Ixnay on the Objay
I’d held off the fuckers as long as I could. These days we had to login to work at 7:30 a.m. Mondays through Fridays and not sign off before 4:30.
We supposedly could only work fully remotely three days a week now and were supposed to come into the office twice—or at least once a week—officially being there from 10 a.m. to 2 p.m. during “core hours.” I myself hadn’t come in for about three weeks. Or was it four?
My productivity was still off the charts, because I was fast and nimble and very experienced with quite a bit of institutional knowledge, so there was no question about that. But my supervisor had recently warned me, “You don’t want to make the powers that be angry at you, Mark.”
“Because they are idiots?“ I wanted to ask, but I held my tongue and just nodded.
I only had seven months left to work before I retired, so I really didn’t want to piss off the execs at this point, but I also wasn’t interested in conforming to their ridiculous plans without protest.
So I did a lot of nodding these days and just did my work as quickly and as well as I could. I figured this would get them to cut me some slack, and then I could ease off into retirement, move to a place with a hammock by a lake in Florida, and leave behind working for the Man for at least a number of months, or a few years if I was lucky. Good riddance.
But that morning I got a call from the COO. I didn’t even really know what the Chief Operating Officer did in a business like ours. And, frankly, I didn’t really care.
It was 10:01 a.m. when his chat popped up on my laptop and the phone icon appeared and began ringing. I swallowed the spoonful of muesli and yogurt I’d been eating, took a sip of tea, and wiped my face with a paper towel. Then I clicked on the green answer icon.
His video came on, so I smoothed back my messy hair as best I could and clicked my video on as well.
“Mark,” he started off, “we need to resolve your absentee issues stat.”
“Well, good morning to you too, Don.”
“Yes, good morning. Now, getting back to the matter at hand, we’ve been informed that you have NOT been following our new Remote Work Policy. And that is a CONCERN.”
I could hear the capitalizations in his voice.
“And?” I asked.
“And we require that you, and all employees, start adhering to the new Policy.”
“By adhering, do you mean to say that you want me to stick to this policy like it’s some necessary glue-like substance, even though it—point in fact—would interfere with my productivity?”
“Your productivity is not an issue.”
“No,” I said, “It is not. It’s something you have been making a profit from for years, I believe, while paying me as low a salary as you can.”

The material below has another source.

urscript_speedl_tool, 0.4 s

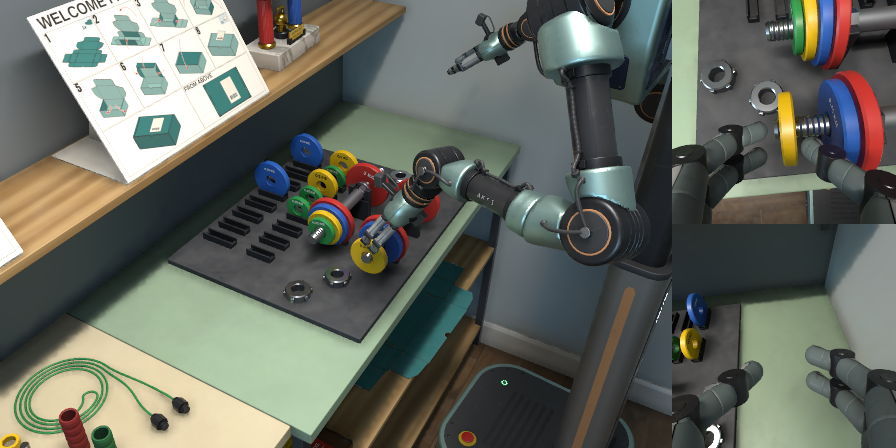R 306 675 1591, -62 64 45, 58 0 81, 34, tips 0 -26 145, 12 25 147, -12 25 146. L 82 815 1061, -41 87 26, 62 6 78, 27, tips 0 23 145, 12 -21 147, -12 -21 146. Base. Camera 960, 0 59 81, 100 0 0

“Be that as it may. We need you to start coming into the office two days a week.”
“Why?” I asked.
“We know that collaboration and culture needs to be fostered and maintained. That can’t be done when everyone is working remotely.”
“So you say.”
“I beg your pardon.”
“The last time I came into the office, everyone just stayed in their offices and working remotely from their laptops there. That’s not in-person collaboration. That’s not culture. That’s just working remotely *in* separate offices far less efficiently.”
“Well, I beg to disagree. We all need to start doing this again because this is the new direction our business is going in.”
I knew that I worked at a place that uses top-down management, where employees were in the role of children and managers were the parents. And I knew that nothing I could say would dissuade this utter dillhole.
So I said, “OK.”
He seemed to be shocked at such a quick victory. “You’ll start coming in?”
“I’ll start next week. Oh, wait, next week is my birthday and I’ve already scheduled a few days off. So the week after is when I’ll start.”
“That’s acceptable,” he said. “Thank you.”
“No, Don, thank you. Have a good one.”
He kind of harumphed before we ended the call. I knew that the week after my birthday was the week of July 4th, where we all had two days off, so I could easily parlay that into yet another week of only working remotely.
So that was another three good weeks of remote working while I didn’t have return to the office to follow their ludicrous new policy. Since I was now in the calendar mode of a short timer, scratching off one day at a time, I counted that as a win.
One day at a time. That’s how it really works anyway, always only in the ever present now.